More than 2,000 studies show a consensus among leading global scientific and health organizations – from the American Medical Association to the World Health Organization – that GMO ingredients are safe for human consumption and can have a positive environmental impact. For agriculture, it can mean an effective way to produce crops with less water, less pesticides and other chemicals and more sustainable farming. That being said, consumer trust in GMO ingredients is still uncertain in many quarters. The food and agriculture industry needs to do a much better job explaining these issues thoughtfully. To some degree the GMO issue has become an ideological argument, not a substantive debate. I believe GMO food is safe to eat, but out of concern for those who strongly disagree, we ought to have a uniform federal standard of GMO labeling to provide consumers who wish to buy GMO free foods with trustworthy and uniform information.
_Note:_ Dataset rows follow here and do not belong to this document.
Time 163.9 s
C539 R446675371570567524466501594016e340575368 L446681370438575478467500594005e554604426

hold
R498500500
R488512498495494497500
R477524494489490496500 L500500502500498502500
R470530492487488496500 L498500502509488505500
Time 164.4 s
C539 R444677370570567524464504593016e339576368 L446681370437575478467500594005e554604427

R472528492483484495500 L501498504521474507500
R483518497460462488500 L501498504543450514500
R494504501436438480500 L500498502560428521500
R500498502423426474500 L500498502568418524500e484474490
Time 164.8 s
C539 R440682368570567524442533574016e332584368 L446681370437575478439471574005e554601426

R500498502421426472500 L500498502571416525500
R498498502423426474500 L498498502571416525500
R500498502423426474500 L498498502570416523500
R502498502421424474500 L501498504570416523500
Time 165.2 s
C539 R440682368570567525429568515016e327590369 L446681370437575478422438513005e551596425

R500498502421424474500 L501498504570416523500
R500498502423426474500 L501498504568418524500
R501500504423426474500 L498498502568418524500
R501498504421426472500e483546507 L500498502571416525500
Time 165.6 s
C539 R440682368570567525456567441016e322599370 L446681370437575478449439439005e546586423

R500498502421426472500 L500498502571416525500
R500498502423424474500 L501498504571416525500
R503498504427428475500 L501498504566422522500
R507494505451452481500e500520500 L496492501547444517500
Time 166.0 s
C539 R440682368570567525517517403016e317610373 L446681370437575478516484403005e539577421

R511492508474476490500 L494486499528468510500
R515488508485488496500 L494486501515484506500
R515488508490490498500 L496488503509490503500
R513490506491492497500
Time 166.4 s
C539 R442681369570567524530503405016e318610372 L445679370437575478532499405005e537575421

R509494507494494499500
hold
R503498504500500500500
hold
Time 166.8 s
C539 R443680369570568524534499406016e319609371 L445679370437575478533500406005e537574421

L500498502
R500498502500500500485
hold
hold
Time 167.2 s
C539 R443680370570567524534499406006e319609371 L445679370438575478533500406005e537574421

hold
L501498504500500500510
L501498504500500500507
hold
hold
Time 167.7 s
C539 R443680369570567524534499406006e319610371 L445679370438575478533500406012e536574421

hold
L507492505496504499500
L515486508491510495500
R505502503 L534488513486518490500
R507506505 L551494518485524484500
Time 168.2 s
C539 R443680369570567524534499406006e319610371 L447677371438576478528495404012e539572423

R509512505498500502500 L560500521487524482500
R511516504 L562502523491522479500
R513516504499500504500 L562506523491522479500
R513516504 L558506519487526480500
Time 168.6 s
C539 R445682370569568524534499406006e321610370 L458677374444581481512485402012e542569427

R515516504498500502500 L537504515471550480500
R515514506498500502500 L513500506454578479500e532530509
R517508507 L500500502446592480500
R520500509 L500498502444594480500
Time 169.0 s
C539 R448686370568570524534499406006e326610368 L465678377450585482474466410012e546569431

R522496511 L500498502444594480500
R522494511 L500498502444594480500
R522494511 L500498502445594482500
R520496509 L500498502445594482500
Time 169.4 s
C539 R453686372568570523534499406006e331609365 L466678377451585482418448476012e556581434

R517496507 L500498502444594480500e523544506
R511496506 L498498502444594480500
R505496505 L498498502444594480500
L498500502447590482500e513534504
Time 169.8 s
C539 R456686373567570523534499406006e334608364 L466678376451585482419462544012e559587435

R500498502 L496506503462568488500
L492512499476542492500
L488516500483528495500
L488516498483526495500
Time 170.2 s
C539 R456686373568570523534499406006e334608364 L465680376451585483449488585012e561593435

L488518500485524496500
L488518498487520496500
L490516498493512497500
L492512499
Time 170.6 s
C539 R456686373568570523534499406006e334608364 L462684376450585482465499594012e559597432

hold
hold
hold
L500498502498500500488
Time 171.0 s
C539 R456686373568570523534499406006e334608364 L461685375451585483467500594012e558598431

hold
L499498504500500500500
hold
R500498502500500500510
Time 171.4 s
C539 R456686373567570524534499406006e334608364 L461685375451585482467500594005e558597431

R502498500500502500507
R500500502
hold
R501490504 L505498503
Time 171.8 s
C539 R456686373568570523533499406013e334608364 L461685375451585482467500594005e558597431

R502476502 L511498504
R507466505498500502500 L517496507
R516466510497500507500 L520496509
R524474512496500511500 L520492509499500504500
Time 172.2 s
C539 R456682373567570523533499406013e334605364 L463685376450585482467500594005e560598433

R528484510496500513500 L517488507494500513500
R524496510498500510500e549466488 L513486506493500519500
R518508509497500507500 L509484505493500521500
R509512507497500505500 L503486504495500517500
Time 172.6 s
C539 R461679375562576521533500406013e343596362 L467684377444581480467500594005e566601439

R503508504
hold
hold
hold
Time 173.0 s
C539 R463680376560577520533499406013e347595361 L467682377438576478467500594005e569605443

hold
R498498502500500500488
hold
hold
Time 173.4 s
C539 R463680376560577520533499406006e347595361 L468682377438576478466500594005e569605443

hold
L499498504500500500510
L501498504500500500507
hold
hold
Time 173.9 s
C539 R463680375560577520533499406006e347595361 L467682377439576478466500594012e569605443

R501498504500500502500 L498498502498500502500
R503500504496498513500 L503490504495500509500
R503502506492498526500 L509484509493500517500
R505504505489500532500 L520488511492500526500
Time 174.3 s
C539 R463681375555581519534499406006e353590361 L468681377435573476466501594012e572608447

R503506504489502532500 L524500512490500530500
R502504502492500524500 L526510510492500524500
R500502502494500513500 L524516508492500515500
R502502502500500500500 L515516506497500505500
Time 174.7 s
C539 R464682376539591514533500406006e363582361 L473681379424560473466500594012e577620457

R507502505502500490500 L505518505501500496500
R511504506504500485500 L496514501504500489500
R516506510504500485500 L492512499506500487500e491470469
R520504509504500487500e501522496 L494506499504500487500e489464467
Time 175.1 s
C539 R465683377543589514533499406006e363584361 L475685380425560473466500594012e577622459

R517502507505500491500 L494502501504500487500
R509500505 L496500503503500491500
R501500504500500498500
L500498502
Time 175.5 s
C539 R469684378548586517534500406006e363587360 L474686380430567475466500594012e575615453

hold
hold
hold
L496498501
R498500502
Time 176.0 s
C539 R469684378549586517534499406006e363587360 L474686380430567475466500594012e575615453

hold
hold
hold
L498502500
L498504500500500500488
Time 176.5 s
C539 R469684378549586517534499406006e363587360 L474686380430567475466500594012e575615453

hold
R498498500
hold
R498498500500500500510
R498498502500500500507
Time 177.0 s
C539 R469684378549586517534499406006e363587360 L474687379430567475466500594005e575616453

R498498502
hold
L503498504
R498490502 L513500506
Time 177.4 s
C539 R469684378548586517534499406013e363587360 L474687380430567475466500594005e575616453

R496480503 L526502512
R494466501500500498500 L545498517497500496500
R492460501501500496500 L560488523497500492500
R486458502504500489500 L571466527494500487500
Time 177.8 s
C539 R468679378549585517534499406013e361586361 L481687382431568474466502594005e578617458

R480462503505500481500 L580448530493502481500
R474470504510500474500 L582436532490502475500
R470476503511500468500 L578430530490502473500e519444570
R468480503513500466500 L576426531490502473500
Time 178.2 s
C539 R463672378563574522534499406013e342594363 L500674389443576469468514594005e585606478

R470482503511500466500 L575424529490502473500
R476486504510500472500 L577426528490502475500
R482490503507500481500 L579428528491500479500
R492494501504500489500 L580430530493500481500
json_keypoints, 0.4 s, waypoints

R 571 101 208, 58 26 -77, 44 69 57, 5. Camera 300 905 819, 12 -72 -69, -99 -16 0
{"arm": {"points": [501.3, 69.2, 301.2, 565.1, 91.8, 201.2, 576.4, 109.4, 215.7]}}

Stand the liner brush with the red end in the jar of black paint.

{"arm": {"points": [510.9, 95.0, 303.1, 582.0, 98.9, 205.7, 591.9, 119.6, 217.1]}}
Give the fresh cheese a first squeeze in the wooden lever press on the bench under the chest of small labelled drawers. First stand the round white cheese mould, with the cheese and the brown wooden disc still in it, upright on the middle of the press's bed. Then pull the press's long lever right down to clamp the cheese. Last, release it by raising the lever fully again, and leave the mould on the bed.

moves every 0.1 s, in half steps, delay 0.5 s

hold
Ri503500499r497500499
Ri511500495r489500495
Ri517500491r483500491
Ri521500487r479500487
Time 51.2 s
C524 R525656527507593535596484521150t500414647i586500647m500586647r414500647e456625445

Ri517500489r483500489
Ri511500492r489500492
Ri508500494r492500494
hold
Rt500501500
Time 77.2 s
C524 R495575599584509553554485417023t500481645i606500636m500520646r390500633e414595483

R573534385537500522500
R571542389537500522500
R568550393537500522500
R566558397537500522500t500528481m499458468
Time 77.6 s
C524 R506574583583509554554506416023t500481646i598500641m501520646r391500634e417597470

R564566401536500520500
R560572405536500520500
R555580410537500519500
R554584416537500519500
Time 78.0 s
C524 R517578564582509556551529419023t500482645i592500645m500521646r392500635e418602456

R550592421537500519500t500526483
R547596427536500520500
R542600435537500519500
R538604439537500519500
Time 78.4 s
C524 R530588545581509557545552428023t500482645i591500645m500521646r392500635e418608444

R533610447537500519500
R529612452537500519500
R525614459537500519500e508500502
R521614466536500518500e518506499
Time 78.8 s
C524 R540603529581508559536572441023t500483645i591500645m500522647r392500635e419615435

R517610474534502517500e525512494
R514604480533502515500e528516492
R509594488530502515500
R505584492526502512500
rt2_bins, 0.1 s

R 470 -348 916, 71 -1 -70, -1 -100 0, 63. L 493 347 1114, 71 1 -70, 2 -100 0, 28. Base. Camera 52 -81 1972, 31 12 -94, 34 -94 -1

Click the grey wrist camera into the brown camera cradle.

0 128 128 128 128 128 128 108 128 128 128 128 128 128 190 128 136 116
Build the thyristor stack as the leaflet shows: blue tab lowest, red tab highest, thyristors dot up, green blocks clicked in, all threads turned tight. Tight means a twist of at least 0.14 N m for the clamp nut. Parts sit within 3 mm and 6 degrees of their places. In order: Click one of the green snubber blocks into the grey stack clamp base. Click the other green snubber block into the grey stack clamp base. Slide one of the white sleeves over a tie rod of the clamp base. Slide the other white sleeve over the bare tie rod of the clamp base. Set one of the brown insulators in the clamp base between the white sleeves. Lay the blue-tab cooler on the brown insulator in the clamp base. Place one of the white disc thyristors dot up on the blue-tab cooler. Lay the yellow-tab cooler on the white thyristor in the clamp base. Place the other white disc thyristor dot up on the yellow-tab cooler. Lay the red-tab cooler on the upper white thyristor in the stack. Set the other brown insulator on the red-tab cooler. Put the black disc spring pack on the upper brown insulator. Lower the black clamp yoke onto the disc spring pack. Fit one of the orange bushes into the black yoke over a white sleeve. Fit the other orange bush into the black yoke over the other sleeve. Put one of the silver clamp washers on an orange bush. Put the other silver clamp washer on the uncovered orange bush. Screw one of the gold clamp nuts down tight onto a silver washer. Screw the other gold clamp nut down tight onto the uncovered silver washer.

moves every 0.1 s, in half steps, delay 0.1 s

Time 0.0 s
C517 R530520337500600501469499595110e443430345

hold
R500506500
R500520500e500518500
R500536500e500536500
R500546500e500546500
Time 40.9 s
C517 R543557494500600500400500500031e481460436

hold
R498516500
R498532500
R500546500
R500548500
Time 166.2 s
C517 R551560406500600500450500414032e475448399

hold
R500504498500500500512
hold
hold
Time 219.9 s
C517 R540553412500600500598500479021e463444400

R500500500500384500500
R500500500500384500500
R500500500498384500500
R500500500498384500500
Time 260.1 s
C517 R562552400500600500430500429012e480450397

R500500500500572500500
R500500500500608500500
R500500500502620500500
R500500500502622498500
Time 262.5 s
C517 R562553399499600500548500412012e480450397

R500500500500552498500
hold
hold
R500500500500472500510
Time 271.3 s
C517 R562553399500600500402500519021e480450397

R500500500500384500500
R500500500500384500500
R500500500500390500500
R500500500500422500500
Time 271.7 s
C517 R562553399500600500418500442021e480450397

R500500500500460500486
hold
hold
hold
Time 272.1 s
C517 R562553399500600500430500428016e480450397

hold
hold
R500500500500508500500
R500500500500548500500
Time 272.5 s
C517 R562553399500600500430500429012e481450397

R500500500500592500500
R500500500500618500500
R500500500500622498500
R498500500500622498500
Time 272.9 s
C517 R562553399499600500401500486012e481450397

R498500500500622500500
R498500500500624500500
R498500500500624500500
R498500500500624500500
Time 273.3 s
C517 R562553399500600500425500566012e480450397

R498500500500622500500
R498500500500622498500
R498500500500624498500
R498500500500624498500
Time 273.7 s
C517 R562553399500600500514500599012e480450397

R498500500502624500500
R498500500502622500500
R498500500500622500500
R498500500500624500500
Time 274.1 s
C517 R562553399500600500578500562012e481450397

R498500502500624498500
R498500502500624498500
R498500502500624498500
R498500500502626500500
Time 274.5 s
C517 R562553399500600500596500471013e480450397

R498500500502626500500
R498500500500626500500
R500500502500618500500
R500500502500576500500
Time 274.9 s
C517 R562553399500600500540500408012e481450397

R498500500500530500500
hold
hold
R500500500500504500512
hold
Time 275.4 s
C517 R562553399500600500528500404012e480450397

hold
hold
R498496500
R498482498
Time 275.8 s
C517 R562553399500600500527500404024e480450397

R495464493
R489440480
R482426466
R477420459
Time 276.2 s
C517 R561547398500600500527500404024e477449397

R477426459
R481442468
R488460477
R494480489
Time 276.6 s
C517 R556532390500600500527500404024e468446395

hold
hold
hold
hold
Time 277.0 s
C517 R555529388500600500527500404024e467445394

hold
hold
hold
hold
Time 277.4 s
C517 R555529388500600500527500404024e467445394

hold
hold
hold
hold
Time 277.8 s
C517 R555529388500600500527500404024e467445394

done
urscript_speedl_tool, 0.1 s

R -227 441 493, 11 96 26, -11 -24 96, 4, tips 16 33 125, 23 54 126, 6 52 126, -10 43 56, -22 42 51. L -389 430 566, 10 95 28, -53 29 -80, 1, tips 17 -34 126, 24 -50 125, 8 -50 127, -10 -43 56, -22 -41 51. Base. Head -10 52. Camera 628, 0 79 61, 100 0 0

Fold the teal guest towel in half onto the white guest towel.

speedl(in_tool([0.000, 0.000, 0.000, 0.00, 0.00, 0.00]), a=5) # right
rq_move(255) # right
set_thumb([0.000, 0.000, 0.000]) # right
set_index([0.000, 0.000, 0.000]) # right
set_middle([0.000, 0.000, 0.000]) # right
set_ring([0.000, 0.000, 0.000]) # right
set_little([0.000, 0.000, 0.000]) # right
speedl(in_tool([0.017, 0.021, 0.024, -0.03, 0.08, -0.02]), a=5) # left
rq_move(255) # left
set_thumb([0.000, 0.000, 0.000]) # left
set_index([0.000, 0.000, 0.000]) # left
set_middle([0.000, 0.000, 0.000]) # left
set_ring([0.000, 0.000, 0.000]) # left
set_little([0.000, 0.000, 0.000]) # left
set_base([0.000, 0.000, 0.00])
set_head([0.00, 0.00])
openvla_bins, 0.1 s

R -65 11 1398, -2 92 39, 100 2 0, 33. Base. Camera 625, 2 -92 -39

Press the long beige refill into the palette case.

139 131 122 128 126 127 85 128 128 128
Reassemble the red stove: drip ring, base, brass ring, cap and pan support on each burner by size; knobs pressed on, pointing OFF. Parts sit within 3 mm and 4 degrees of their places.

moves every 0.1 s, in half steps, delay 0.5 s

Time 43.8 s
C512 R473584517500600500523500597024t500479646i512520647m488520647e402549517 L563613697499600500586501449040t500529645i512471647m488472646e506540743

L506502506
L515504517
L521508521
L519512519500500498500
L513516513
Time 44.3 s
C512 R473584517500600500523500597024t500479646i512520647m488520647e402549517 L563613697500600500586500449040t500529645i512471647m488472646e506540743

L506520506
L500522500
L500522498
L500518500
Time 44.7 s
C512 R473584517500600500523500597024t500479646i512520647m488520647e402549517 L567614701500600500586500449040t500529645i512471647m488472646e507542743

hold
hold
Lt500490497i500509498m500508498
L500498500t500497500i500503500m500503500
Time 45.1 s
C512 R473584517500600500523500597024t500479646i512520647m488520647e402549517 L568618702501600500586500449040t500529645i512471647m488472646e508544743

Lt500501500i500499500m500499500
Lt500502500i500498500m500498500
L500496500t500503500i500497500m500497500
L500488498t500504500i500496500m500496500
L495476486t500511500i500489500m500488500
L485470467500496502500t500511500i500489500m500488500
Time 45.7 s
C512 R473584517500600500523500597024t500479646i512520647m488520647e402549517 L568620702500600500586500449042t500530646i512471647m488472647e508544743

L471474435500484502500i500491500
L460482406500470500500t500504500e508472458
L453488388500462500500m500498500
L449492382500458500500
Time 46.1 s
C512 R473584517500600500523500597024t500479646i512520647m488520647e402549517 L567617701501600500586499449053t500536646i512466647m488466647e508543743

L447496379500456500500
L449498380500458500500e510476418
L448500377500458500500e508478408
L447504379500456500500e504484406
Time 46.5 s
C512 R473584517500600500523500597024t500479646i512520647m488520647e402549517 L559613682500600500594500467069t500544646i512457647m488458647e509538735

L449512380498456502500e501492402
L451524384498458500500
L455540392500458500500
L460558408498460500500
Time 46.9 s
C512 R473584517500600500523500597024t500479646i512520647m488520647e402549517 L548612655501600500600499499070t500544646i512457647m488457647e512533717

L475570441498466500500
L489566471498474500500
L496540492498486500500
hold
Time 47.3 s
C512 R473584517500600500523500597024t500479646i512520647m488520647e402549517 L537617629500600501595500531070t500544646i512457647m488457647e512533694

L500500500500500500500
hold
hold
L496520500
Consumers have a right to an abundant, affordable, and nutritious supply of food, the peace of mind that the food is safe, and an understanding of how it gets from the farm to their table. USDA’s efforts to develop a voluntary certification and labeling regime for foods that do not contain GMOs will be extremely helpful. Congress as well can enact legislation that creates a uniform national solution, preferably with a voluntary certification process. Both these regulatory and legislative actions can build consumer trust in our nation’s food supply and protects farmers’ need to innovate and produce food safely and sustainably.

Glickman served as Secretary of Agriculture under President Bill ClintonWilliam (Bill) Jefferson ClintonObama calls on governments to 'do their part' in increasing global vaccine supply China's emissions now eclipse the developed world — preventing climate protection Trump endorses Glenn Youngkin in Virginia governors race MORE from 1995 to 2001. He is currently executive director of the Congressional program at the Aspen Institute.